Is there a "canonical" probabilistic version of the step function?

Question

Step and switch-like functions can be thought of as deterministic switches at some threshold, so smooth sigmoidal-like functions describe that switch with uncertainty around that value.

The machine learning literature discusses 'activation functions' extensively, but the choices are usually justified by application results. I am not aware of an argument for particular functions form first principles.

The heaviside function is sometimes approximated by $H(x) \approx \frac{1}{2} + \frac{1}{2}tanh(rx)$, and I think the gaussian CDF has a more immediate probabilistic interpretation.

Since probability distributions can be described as arising from idealized processes (e.g. gaussian from brownian motion, Gamma from sequence of exponential waiting times, binomial from repeated sampling with a fixed probability) my question is whether there is a canonical choice, or canonical choices depending on the process that generates the step function.

EDIT

The question is not whether there are continuous approximations to the step or Heaviside functions, nor whether there are functions that are popular or commonly used (so it's different from this question) as an alternative to the discontinuous step. The question is whether there are functions that represent probabilistic switch-like behavior and arise naturally from probabilistic reasoning (if not in general, for specific processes that generate some sort of switch).

Answer 1

Take a coin with probability of heads p. Flip the coin n times, where n is odd. Mark a success if at least half of them show heads, or a failure otherwise.

This can be modeled by a polynomial that approaches the "step" function as n gets large; in this case it's a polynomial in Bernstein form with $n+1$ coefficients; the first $(n+1)/2$ are zeros and the rest are ones.

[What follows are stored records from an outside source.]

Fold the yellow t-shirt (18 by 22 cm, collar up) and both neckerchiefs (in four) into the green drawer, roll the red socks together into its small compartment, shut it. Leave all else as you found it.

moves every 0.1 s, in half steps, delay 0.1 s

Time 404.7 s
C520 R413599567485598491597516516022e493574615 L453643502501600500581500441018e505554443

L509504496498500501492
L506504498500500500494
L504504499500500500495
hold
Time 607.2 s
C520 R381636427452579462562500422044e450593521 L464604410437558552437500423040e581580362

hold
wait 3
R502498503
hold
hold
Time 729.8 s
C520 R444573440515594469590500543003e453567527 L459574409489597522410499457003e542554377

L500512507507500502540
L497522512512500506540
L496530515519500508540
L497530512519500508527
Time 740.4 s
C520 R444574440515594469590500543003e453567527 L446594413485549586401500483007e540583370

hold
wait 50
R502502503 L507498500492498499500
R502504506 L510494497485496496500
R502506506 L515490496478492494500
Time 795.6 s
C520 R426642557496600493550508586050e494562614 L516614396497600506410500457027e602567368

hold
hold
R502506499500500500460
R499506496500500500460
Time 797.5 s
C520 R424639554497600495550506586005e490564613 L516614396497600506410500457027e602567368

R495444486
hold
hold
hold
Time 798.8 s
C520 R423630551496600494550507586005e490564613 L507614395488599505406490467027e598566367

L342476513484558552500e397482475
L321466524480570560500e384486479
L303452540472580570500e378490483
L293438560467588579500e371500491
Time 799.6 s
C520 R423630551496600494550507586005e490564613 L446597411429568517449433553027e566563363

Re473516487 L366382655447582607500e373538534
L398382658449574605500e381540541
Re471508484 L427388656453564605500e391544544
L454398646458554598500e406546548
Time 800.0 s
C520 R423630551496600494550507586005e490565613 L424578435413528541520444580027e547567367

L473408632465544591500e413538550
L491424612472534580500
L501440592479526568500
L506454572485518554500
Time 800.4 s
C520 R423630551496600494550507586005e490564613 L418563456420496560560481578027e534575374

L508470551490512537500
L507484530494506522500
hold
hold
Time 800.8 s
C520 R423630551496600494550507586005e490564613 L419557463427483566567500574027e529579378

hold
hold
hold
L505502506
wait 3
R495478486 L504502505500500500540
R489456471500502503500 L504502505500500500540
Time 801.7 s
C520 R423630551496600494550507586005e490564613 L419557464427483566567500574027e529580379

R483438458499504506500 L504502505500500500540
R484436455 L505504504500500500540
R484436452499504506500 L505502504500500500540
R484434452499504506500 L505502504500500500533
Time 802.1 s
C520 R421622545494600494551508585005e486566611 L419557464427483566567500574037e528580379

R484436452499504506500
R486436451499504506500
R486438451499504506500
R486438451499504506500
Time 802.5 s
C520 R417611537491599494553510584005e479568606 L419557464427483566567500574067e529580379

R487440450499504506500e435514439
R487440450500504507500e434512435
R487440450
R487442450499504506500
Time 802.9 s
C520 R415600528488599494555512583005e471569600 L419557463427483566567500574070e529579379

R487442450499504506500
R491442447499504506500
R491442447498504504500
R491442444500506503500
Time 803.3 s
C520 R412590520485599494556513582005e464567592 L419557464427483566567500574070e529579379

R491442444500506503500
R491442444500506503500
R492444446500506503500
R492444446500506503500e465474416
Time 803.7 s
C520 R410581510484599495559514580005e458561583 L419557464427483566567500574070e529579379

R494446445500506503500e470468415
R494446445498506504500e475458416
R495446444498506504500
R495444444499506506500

Any other kind of "switch" (which succeeds only if certain counts of heads occur) can be approximated with a suitable polynomial in Bernstein form: For coefficient $j$, where $j \in [0, n]$, set it to 1 if $j$ heads are treated as a success, and to 0 otherwise. See also the reference below.

EDIT (May 26):

I found a paper by Ferreira and Zocchi that appears to explore several probabilistic models for smooth versions of piecewise linear functions.

REFERENCES:

• Goyal, V. And Sigman, K., 2012. On simulating a class of Bernstein polynomials. ACM Transactions on Modeling and Computer Simulation (TOMACS), 22(2), pp.1-5.
• Ferreira, IEP, Zocchi, SS, "A family of smooth piecewise-linear models with probabilistic interpretations", https://arxiv.org/pdf/2011.07753.pdf

Answer 2

A probability distribution is a mathematical function; it assigns the probabilities to the outcomes of an experiment. A Bernoulli random variable takes the value $1$ with probability $p$ and the value $0$ with probability $1-p$ for some fixed $0 \le p\le 1.$ In this sense, it is a switch (it takes on values $0$ and $1$), and it is probabilistic (how often it takes the value $0$ or $1$ varies with $p$).

Answer 3

Depending on the underlying continuous probability distribution(s), different "soft" switch functions may appear.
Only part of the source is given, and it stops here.